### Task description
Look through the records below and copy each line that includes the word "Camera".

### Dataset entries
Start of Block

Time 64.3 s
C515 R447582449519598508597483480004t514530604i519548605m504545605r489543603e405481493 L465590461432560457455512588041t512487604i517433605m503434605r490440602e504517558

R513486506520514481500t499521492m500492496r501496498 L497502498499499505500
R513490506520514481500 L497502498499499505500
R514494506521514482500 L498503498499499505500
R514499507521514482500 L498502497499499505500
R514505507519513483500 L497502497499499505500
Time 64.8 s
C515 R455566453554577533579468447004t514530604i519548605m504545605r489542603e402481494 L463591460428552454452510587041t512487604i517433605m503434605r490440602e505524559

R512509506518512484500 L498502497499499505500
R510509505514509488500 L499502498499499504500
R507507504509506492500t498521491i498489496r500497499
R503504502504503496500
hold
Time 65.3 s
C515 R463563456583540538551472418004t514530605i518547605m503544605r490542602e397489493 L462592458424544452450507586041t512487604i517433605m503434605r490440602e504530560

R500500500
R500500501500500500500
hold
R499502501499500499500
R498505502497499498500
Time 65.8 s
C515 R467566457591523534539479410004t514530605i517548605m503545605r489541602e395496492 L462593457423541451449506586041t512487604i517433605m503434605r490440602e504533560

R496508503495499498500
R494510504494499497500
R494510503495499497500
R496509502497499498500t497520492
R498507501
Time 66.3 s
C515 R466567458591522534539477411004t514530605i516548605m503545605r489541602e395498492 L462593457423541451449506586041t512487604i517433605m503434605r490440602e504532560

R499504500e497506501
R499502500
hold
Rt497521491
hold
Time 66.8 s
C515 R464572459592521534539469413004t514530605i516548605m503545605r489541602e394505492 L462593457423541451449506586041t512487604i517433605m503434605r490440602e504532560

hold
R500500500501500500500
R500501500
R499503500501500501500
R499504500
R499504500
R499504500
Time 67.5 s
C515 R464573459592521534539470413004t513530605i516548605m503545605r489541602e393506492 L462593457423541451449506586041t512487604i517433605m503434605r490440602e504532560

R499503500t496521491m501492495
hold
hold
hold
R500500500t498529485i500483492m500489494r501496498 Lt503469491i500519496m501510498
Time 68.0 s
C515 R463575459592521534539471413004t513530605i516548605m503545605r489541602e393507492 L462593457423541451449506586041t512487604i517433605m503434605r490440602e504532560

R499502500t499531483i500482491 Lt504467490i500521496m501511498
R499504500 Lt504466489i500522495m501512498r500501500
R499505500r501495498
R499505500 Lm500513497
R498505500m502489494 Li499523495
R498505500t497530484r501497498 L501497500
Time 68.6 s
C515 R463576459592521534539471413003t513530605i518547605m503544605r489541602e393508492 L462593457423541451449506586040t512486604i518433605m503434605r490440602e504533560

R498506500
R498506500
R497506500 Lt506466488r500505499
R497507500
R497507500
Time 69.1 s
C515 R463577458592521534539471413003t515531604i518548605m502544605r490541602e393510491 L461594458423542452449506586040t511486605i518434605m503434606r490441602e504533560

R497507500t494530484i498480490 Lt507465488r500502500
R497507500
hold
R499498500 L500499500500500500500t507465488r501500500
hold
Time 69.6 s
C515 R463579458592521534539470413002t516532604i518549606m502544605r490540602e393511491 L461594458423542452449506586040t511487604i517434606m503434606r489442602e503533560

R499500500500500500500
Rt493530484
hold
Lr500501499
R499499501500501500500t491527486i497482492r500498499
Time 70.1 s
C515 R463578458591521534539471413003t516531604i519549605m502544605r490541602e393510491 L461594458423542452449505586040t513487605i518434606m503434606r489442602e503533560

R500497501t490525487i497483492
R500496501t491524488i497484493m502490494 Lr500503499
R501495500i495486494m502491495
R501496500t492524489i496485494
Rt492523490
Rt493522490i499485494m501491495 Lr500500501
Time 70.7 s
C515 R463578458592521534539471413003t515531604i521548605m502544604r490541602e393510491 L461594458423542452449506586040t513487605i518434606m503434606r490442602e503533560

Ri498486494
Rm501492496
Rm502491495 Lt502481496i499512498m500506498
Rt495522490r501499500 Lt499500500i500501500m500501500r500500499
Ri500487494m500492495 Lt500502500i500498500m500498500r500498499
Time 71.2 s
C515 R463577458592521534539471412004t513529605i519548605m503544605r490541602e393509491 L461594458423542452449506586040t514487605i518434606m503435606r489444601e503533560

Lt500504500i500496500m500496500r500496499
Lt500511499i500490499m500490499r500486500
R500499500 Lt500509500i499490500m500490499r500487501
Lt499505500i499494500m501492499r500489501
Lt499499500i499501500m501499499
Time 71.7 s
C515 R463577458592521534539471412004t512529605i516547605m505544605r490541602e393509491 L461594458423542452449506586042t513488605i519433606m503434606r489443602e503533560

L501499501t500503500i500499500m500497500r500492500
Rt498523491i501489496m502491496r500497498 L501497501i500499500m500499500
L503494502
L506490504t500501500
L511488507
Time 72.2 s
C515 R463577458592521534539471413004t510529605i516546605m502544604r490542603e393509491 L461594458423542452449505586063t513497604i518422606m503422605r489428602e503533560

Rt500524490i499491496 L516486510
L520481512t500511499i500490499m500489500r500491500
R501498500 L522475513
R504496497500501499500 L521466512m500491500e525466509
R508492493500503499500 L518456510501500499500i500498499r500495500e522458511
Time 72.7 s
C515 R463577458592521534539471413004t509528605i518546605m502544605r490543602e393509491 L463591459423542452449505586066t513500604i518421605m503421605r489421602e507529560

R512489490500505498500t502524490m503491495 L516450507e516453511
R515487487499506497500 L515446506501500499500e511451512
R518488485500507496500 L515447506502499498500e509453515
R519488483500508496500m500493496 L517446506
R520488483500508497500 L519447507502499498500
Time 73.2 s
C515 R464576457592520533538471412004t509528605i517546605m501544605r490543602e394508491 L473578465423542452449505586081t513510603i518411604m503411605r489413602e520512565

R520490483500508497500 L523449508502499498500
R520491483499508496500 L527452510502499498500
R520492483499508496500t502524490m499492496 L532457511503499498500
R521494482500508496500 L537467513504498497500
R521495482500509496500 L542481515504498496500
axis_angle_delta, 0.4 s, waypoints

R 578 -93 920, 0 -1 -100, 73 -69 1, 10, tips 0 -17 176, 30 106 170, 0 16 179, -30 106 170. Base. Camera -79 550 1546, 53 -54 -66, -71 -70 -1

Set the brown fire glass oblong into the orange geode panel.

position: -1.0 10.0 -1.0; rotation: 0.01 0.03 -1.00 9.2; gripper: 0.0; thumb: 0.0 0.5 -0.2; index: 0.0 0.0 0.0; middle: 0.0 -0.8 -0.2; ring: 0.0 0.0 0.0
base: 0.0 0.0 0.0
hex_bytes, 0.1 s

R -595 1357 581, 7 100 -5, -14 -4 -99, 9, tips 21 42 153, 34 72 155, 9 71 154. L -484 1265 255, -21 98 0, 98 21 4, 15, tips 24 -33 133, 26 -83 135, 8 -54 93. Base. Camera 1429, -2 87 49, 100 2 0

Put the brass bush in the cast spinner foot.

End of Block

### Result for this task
R 578 -93 920, 0 -1 -100, 73 -69 1, 10, tips 0 -17 176, 30 106 170, 0 16 179, -30 106 170. Base. Camera -79 550 1546, 53 -54 -66, -71 -70 -1
R -595 1357 581, 7 100 -5, -14 -4 -99, 9, tips 21 42 153, 34 72 155, 9 71 154. L -484 1265 255, -21 98 0, 98 21 4, 15, tips 24 -33 133, 26 -83 135, 8 -54 93. Base. Camera 1429, -2 87 49, 100 2 0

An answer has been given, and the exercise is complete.